Statistics
Variance, std dev, Z-score
About This Calculator
Descriptive statistics summarize a data set's central tendency (mean) and spread (variance, standard deviation). The standard deviation measures how spread out values are from the mean, while the Z-score tells you how many standard deviations a specific value is from the mean. These are foundational tools for data analysis, quality control, and scientific research.
Formula
Mean: μ = Σx / n
Variance: σ² = Σ(x − μ)² / n (population) or Σ(x − μ)² / (n−1) (sample)
Standard deviation: σ = √variance
Z-score: Z = (x − μ) / σ
Example Calculation
Data: [4, 7, 13, 2, 1, 3]
- Mean = (4+7+13+2+1+3)/6 = 30/6 = 5
- Deviations²: (4-5)²=1, (7-5)²=4, (13-5)²=64, (2-5)²=9, (1-5)²=16, (3-5)²=4
- Variance = (1+4+64+9+16+4)/6 = 98/6 = 16.33
- Std Dev = √16.33 = 4.04
Mean=5, Variance=16.33, Std Dev≈4.04
Standard Deviation Interpretation (Empirical Rule)
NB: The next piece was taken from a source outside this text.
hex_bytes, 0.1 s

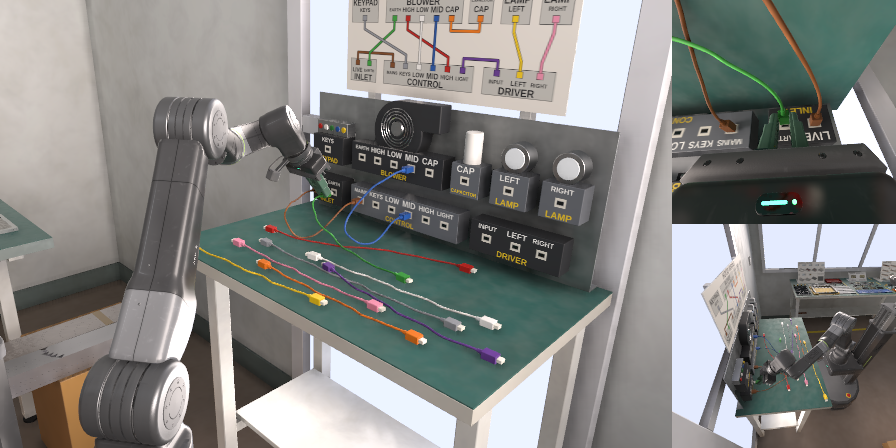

| Range | % of Data | Real-world example |
|---|---|---|
| μ ± 1σ | ~68% | 68% of adults within 1 SD of mean height |
| μ ± 2σ | ~95% | 95% of test scores within 2 SDs of mean |
| μ ± 3σ | ~99.7% | 99.7% of quality parts in spec (6-sigma is ±3σ per side) |
Frequently Asked Questions
When do I use population vs sample variance?
Use population variance (divide by n) when you have data for the entire group. Use sample variance (divide by n−1) when your data is a sample, because dividing by n−1 gives an unbiased estimate of the true population variance.
What does a high standard deviation mean?
A high standard deviation means data points are spread far from the mean — high variability. A low standard deviation means data clusters tightly around the mean. It's always interpreted relative to the mean: a SD of 10 is large if the mean is 5, but small if the mean is 1000.
What is a Z-score used for?
A Z-score tells you how unusual a value is relative to its distribution. Z=0 is average, Z=2 means the value is 2 standard deviations above average (rarer than 97.7% of values). It also lets you compare values from different scales.
What is the difference between variance and standard deviation?
Variance is the average squared deviation from the mean — it's useful mathematically but in squared units. Standard deviation is the square root of variance, bringing it back to the original units and making it directly interpretable.